What are sex-linked characteristics?
Where the gene responsible for a characteristic is located on one of the sex chromosomes. This means that recessive sex-linked diseases carried on the x-chromosomes are more likely to be inherited by men.
What does hemizygous mean?
Biological males are hemizygous for characteristics on the sex chromosomes (they only have one allele for each characteristic).
What is codominance?
If multiple alleles in a heterozygous organism are expressed ‘equally and independently’ in the phenotype, then they are codominant.
What are some examples of codominance?
The alleles for flower colour in snapdragon flowers are codominant. The alleles for white and for red coats are codominant in cattle, producing a roan. Blood group alleles I^A and I^B are codominant, producing the AB blood group when both are present.
What are the autosomal chromosomes?
All of the chromosomes which are not the sex chromosomes (numbers 1-22)
How do pedigree charts indicate an autosomal dominant condition?
If both parents are affected and an offspring is unaffected, the trait must be dominant (both parents are heterozygous). All affected individuals must have at least one affected parent. If both parents are unaffected, all offspring must be unaffected (homozygous recessive).
How do pedigree charts indicate an autosomal recessive condition?
If both parents are unaffected and the offspring is affected, the trait must be recessive (parents are heterozygous carriers). If both parents show a trait, all offspring must also exhibit the trait.
How do pedigree charts indicate an X-linked recessive condition?
If a female shows a trait, so too must all her sons as well as her father. An unaffected mother can have affected sons if she is a carrier (heterozygous). X-linked recessive traits tend to be more common in males.
How do pedigree charts indicate an X-linked dominant condition?
If a male shows a trait, so too must all daughters as well as his mother. An unaffected mother cannot have affected sons or an affected father. X-linked dominant traits tend to be more common in females.
If a pedigree chart indicates a particular kind of condition (e.g. X-linked recessive) is this a guarantee that that condition is X-linked recessive?
No, pedigree charts do not provide conclusive proof of a particular type of inheritance. Genetic testing is the only way to prove this.
What is autosomal linkage?
Alleles on the same chromosome are linked, and will not assort independently during metaphase I of meiosis. Linked alleles will stay together and the number of possible alleles decreases (recessive alleles stay together and dominant alleles stay together).
How do less frequent gametes form in linked genes?
Crossing over results in the formation of new combinations of alleles in linked genes. This is when homologous chromosomes wrap around each other and exchange genetic material at chiasmata (where they touch).
What is the expected ratio for the F2 generation of a homozygous dominant x homozygous recessive cross with autosomal linkage?
The only gametes are AB and ab, so the F1 phenotypes are all the dominant traits and all AaBb (heterozygous for both traits). The possible gametes are AB ab for both (assuming no crossing over), giving a ratio of 3 both dominant traits : 1 both recessive traits
What is epistasis?
The interaction of different gene loci so that one gene locus masks or suppresses the expression of another (can reduce phenotypic variation).

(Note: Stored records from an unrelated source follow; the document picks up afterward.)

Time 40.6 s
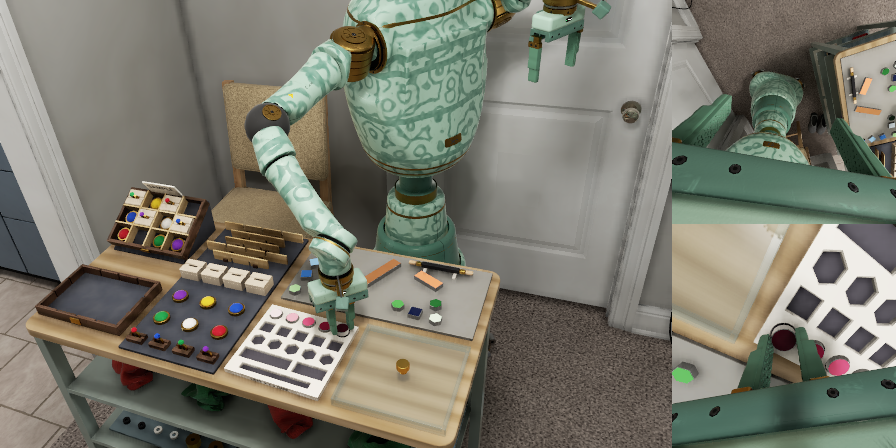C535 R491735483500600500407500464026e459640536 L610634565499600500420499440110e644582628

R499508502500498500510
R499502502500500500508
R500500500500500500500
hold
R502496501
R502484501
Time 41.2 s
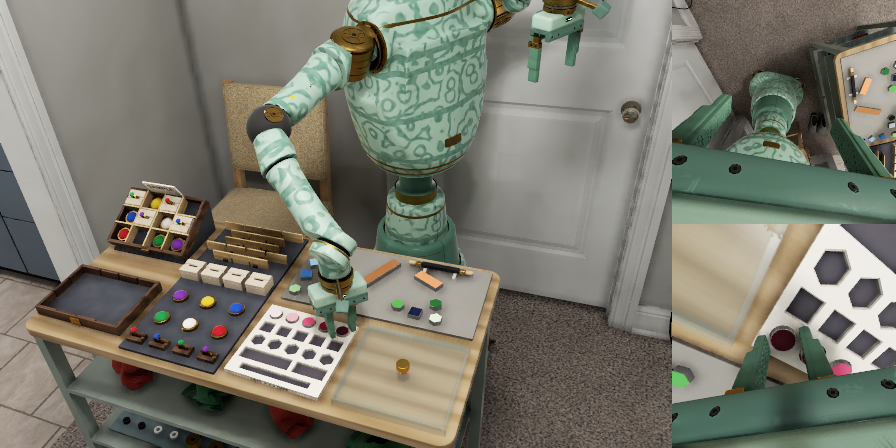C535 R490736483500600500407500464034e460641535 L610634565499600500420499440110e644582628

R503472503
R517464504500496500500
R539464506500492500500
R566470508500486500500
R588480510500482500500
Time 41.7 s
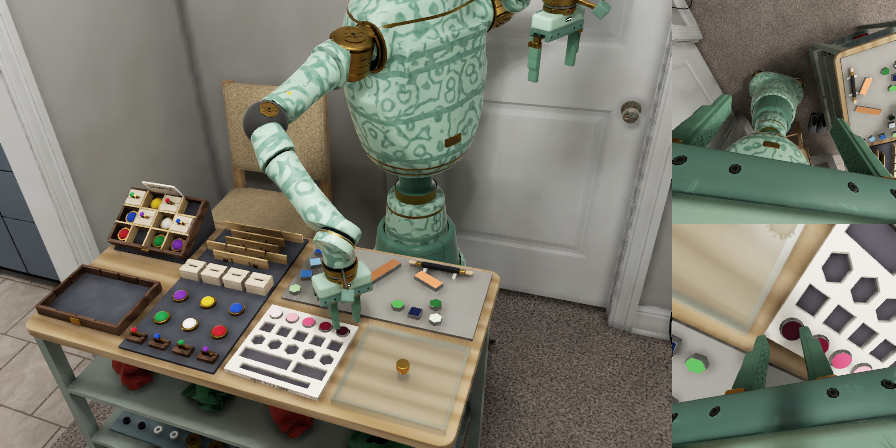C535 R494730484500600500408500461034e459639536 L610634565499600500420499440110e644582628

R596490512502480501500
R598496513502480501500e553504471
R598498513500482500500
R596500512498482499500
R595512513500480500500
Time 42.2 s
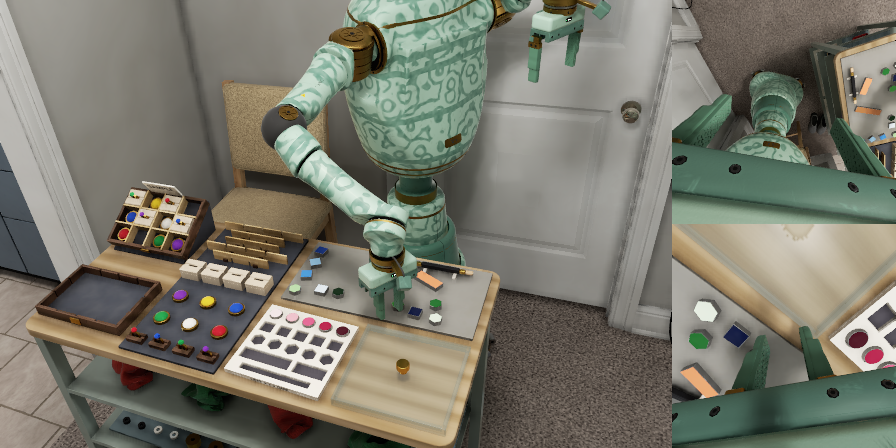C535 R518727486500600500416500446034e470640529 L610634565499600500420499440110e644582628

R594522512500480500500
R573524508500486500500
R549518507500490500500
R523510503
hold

What is an epistatic gene?
A gene that interferes with or masks the expression of another gene (sometimes called inhibiting genes).

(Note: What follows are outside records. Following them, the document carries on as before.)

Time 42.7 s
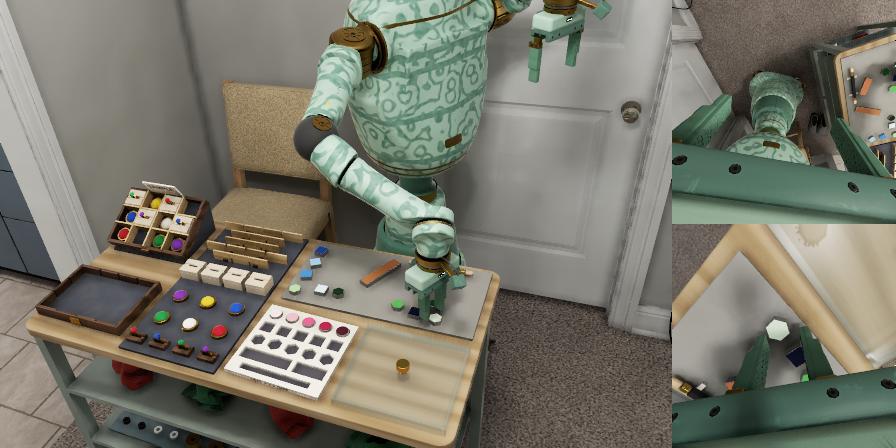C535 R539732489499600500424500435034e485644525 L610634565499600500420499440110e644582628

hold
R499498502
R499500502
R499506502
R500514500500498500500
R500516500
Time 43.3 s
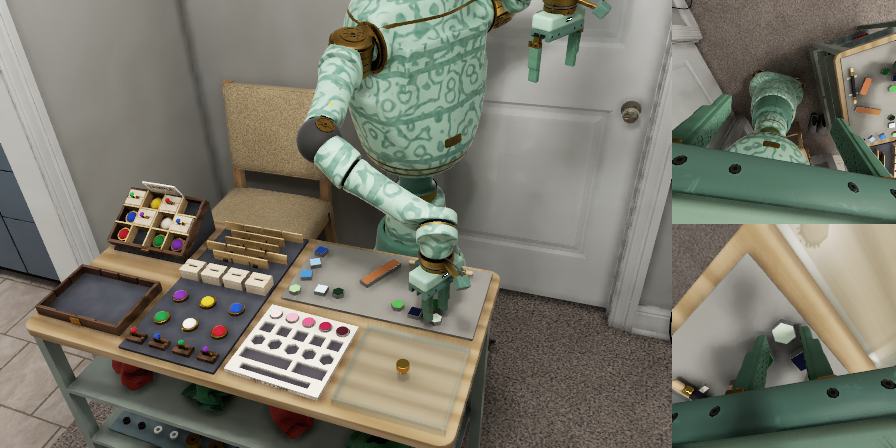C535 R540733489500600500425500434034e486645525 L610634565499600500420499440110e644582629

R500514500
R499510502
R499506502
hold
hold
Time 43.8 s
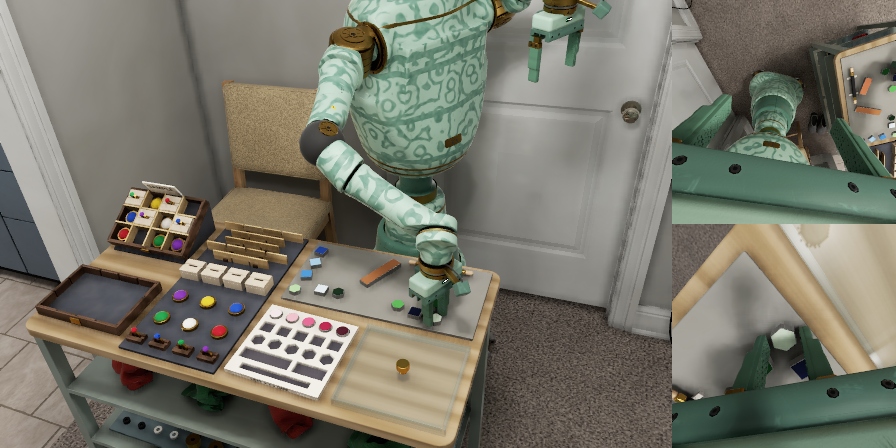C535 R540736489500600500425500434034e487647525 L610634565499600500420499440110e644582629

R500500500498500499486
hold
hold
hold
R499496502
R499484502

What is a hypostatic gene?
A gene whose expression is affected by an epistatic gene.
What is recessive epistasis?
The homozygous presence of a recessive allele may prevent the expression of another allele at a second locus.
What is dominant epistasis?
A dominant allele at one gene masks the expression of the alleles at a second gene locus.

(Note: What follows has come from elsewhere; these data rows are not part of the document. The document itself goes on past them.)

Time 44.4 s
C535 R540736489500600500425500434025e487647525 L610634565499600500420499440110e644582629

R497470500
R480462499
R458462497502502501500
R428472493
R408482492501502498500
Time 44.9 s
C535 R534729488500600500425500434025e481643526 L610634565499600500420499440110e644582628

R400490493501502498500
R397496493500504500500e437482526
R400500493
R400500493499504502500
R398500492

What is complementary epistasis?
At least one dominant allele for both gene loci can result in them complementing one another.
What are the expected ratios for a cross between individuals heterozygous for two epistatically linked traits?
9:3:4 = recessive epistasis
12:3:1 = dominant epistasis
9:7 = complementary epistasis
What are examples of epistasis?
Fur colour in labradors (if they are homozygous recessive for one trait, this means they have no pigmentation, which masks another allele controlling if they have a black or brown coat). If you need two enzymes to get to a final product, but the first one is inhibited by epistasis, you won’t know if the second one would work or not.
What is Chi-squared testing?
Chi-squared tests compare expected and observed values in order to accept or reject a null hypothesis. The formula is sum of (O-E)^2/E = chi-squared. The degrees of freedom is the number of categories - 1 and the critical value is given for each probability value and degrees of freedom value.
What are some assumptions required to use the Hardy-Weinberg equation?
- there is a large population
- random mating occurs
- no selective advantage for any organism
- no mutations occur
- no immigration/emigration (populations are genetically isolated)
- no genetic drift (random changes in allele frequencies that occur over time)
What are the Hardy-Weinberg equations?
p + q = 1
p^2 + 2pq + q^2 = 1
p=frequency of the dominant allele
q = frequency of the recessive allele
p^2 = frequency of homozygous dominant
q^2 = frequency of homozygous recessive
2pq = frequency of the heterozygous
What is a population?
A group of organisms of the same species occupying a particular area at a particular time, that can potentially interbreed.
What is a gene pool?
All the alleles in a population
What is allele frequency?
The number of times an allele appears in a gene pool
Why are the assumptions made for the Hardy-Weinberg principle not realistic?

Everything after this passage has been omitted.